第二九八章 執迷不悟(1/3)

沾過鮮血的劍可以回鞘,但手執利刃的心卻無法輕易收回。


看著齊宇班癲狂的笑。


齊天壽的心在往下沉。


他從齊宇班的話中,發現了兩件事。


第一,齊宇班在雲天觀上過得並不如表麵上看來那般開心,非但不開心而且很痛苦。


一個痛苦的人,若是假裝開心很久,那他一定會變。


齊天壽看不出他的五師弟是什麽時候開始變的,竟變成現在這般一個令他感到陌生的人。


但不可否認的是,這也算是他當師兄的失職。


或許他真該給自己幾個巴掌。


隻是他沒想過,身為一觀之主,總無法做到事無巨細的,更何況是一個人的情感。


一個努力想在別人麵前做好的人是個可憐人。


齊天壽是個可憐人。


一個依靠偽裝,拚命想在別人麵前拌好的人,豈非更可憐?


齊宇班便是那個更可憐的人。


這樣的人,壓抑得久了,做出來的事往往就會很可怕。


於是,齊宇班背叛了雲天觀。


這背叛於雲天觀而言,很可能是滅頂之災!


第二,齊宇班既已在他麵前選擇直言不諱,那他一定離死不遠了,或許不出一盞茶的功夫,他便要去見閻王爺了。


生死之間,齊天壽本看得很淡。


但現在他能死麽?


他該相信齊宇班接管了雲天觀之位後,還能讓雲天觀的子弟同先前一般,與世無爭地存活下去麽?
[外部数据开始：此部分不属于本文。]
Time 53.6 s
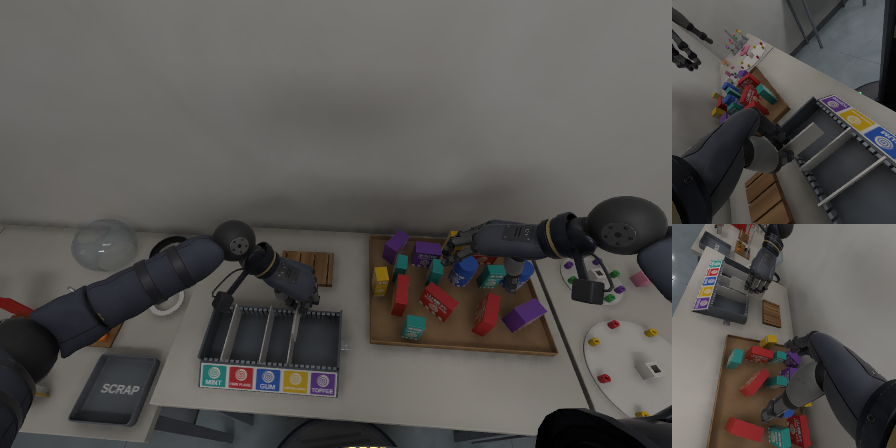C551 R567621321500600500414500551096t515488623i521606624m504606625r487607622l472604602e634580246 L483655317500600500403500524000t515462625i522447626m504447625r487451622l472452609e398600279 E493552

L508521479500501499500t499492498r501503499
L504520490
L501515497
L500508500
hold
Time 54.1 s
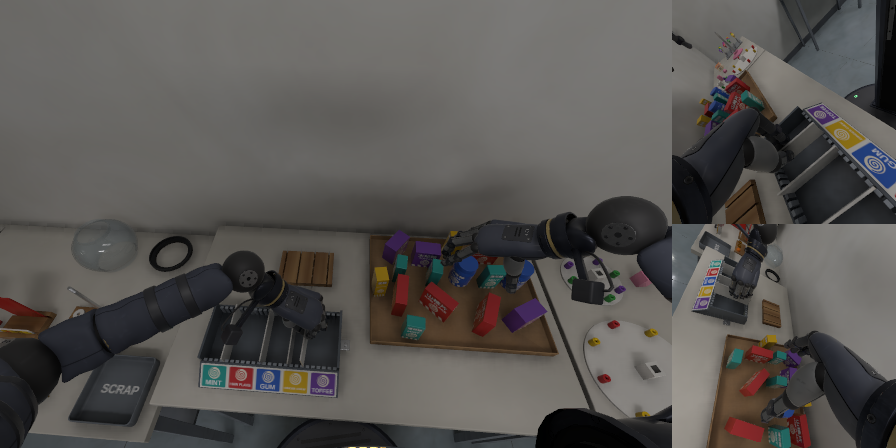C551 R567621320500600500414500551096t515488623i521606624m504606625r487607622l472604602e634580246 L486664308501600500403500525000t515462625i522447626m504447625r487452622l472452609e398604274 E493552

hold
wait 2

還是說,齊宇班心中早已沒了雲天觀,所作所為都是為了實現其丹道之路,至於雲天觀的存留與否,對其而言,並不重要?


或是說,狼子野心的幽冥教過河拆橋,他們根本沒有將齊宇班算在他們未來的計劃之內,眼下不過是在利用齊宇班罷了。


毫無疑問,幽冥教確有可能做出此事!


好在,可怕的人還願意開口說話。


可怕的人若都不願用嘴說話的話,那一定會用刀劍說話。


既是如此,他一定得好好把握這說話的機會,隻要把話說開了,便能將時間拖長,時間拖得越長,至少目前而言,是有利的。


他可以死,可他不能死得不明不白。


他總得親眼看看,雲天觀到底會陷落到哪個地步,他這個觀主到底有做得多麽失敗,下了地府後,他才能給先輩們個交代。